Not every state agency has been so cooperative. DOC officials are stonewalling a Freedom of Information Act request by a Springfield lawyer wishing to obtain a list of sites where pigeon shots were once permitted in Illinois. Conservation spokesperson Carol Knowles said the department denied the request because it would invade the privacy of the permittee. "It would be different if these were public events," she said.

Lawyer Elizabeth Caddick took the denial earlier this year to Sangamon County circuit court, where Judge Leo Zappa ordered DOC to cough up the documents or risk being in contempt of court. State lawyers, however, appealed Zappa's decision, a process that could drag on for up to a year, Caddick said. She refuted the idea that DOC was protecting the privacy of pigeon shoot permittees, when their private addresses are not even listed on the permits. Permits contain the name of the holder and the location, time, date, and place of the pigeon shoot, Caddick said. Furthermore, the Illinois Freedom of Information Act specifically refers to permits as being documents of public record, she said.

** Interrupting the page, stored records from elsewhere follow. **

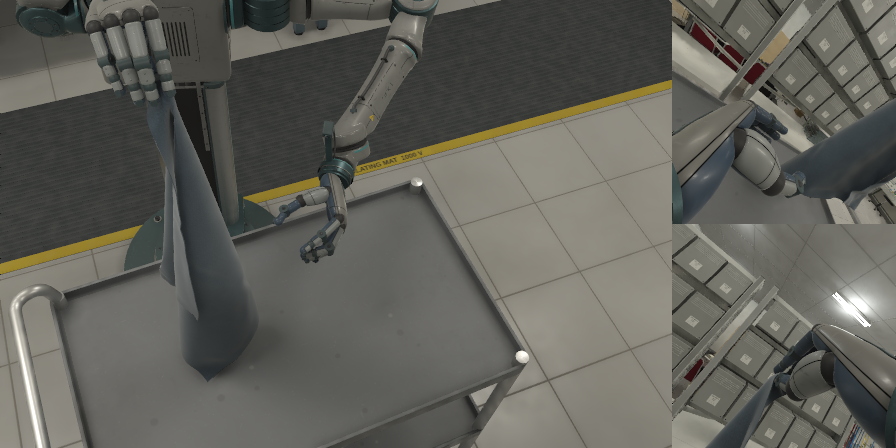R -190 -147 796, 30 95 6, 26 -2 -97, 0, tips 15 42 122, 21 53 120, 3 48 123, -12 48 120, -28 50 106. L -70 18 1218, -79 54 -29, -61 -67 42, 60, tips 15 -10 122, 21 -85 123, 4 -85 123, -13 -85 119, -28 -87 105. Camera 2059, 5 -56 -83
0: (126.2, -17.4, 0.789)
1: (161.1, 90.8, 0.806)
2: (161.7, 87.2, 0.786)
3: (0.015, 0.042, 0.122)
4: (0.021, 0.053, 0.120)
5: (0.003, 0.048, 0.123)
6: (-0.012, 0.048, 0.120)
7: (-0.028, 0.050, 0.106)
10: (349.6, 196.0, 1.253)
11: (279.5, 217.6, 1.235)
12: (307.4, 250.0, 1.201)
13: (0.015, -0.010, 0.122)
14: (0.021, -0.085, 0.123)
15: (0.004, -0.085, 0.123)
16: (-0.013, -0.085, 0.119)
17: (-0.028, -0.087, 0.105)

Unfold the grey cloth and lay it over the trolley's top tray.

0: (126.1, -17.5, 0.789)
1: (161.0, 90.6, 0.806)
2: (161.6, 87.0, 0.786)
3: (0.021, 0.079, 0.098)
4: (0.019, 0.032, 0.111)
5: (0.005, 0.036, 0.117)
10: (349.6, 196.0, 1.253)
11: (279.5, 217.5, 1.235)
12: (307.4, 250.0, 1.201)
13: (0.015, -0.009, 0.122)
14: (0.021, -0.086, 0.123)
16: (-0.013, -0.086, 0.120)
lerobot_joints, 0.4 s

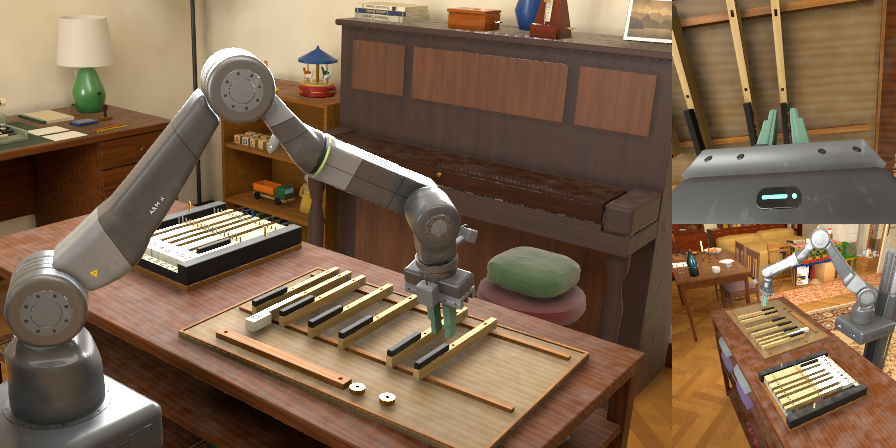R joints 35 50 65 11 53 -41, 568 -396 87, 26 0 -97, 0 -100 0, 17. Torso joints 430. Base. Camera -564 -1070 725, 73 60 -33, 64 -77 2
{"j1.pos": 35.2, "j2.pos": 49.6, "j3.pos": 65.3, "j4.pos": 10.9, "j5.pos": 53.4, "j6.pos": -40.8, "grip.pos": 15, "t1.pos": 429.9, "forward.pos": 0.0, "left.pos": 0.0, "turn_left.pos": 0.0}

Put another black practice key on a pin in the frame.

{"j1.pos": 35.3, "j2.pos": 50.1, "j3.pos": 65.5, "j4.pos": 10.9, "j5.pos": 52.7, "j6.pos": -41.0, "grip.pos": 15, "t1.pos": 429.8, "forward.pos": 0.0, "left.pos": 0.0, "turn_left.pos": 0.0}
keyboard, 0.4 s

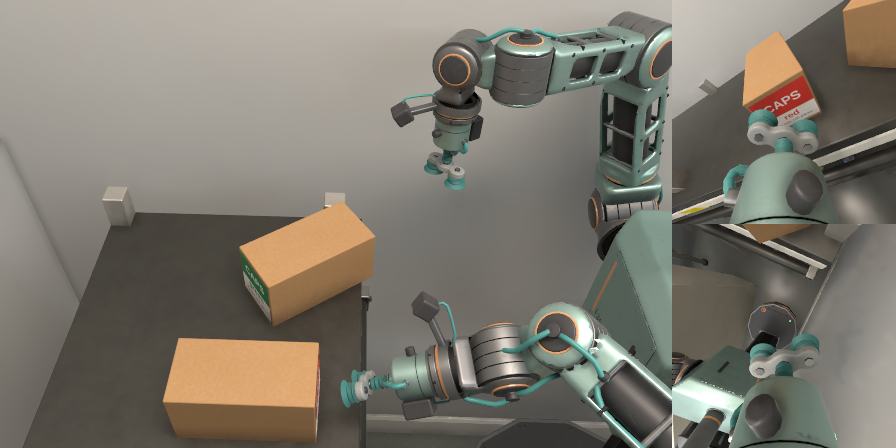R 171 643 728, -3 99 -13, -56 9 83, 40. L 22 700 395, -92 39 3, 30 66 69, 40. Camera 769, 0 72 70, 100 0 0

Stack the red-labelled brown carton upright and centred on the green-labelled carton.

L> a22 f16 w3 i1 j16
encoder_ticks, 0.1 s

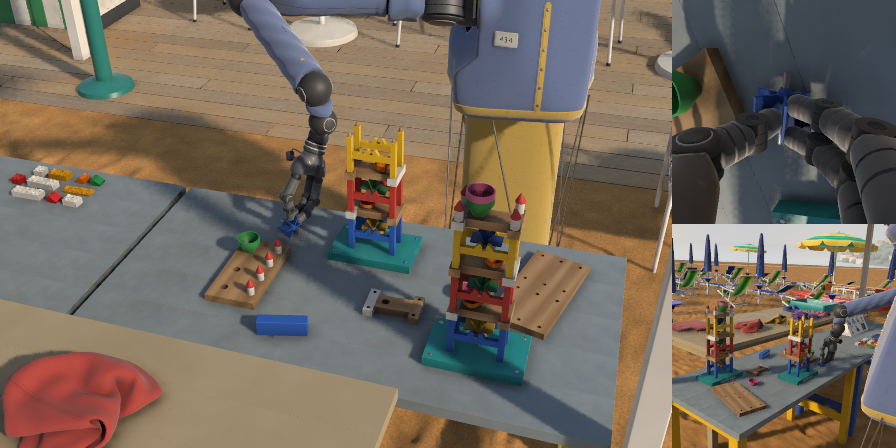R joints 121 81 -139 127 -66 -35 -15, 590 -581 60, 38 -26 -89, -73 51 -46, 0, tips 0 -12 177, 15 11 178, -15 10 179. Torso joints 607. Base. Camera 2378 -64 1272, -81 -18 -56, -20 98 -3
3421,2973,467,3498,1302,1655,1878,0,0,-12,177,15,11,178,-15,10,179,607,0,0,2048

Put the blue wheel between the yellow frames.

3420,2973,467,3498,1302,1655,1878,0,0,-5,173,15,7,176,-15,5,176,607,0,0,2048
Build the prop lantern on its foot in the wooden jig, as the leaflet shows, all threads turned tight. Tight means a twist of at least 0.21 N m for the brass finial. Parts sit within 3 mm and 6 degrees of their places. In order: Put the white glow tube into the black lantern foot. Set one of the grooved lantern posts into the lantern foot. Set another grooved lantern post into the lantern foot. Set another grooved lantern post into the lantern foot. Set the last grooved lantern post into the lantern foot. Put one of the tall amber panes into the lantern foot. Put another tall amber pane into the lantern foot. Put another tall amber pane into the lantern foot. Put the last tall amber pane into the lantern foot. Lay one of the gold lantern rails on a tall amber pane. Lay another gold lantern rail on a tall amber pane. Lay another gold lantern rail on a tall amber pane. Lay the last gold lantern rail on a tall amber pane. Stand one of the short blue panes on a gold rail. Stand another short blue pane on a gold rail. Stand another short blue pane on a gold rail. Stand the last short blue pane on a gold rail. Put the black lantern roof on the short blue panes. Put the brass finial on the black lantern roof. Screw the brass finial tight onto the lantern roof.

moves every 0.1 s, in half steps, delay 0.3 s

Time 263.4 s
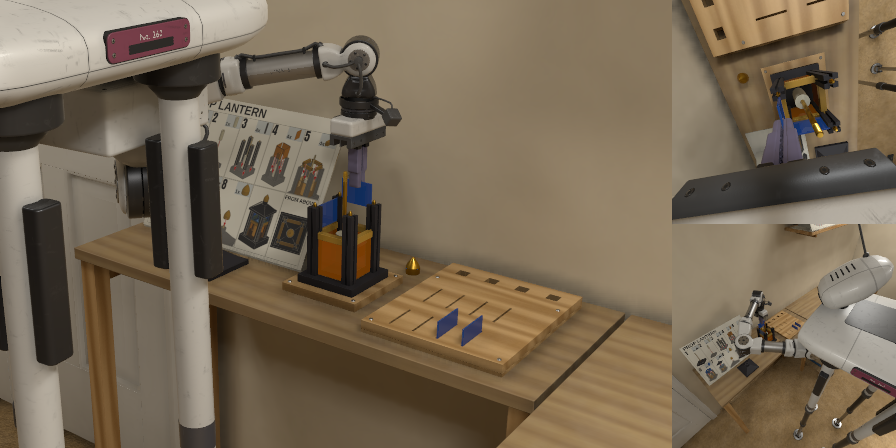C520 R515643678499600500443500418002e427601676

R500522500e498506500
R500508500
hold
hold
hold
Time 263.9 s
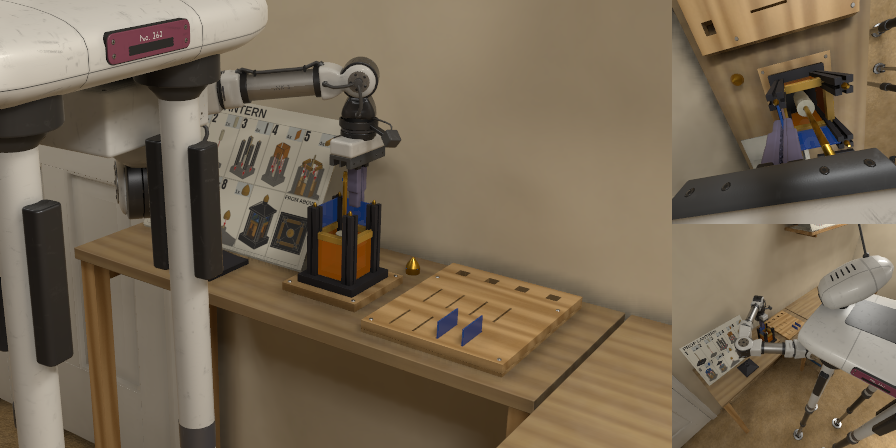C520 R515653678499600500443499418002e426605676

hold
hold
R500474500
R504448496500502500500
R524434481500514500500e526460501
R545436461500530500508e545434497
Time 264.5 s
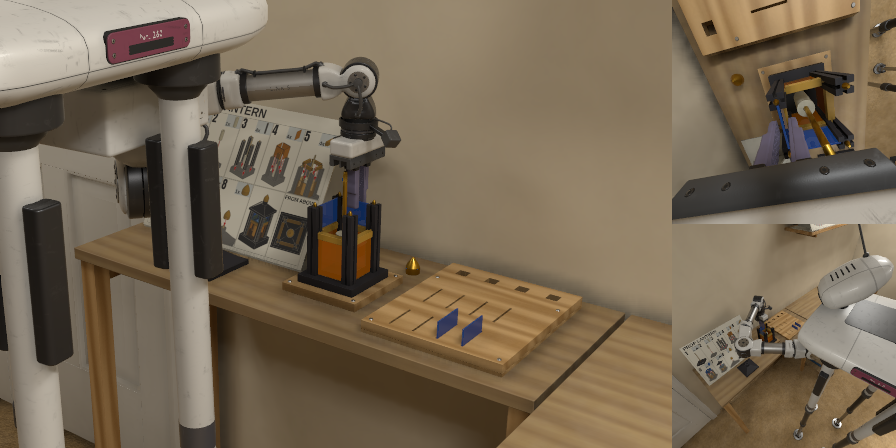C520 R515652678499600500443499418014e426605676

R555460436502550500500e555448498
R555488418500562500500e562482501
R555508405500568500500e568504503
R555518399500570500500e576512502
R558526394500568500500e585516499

Caddick further criticized ag officials for delaying their decision to implement the law in the face of the attorney general's advisory letter stating that pigeon shoots were illegal. She especially refute comments that the law ambiguous because it had yet to be tested in court. "That's ridiculous," Caddick said. Everyone is presumed to know what the law is regardless of what the courts say."

Hindi said that DOC is "doing a disservice to the taxpayers." Case law is clear and DOC will be forced to release the list of permittees sooner or later, said Hindi, who added that the department should not be in the business of protecting pigeon-shoot participants at public expense.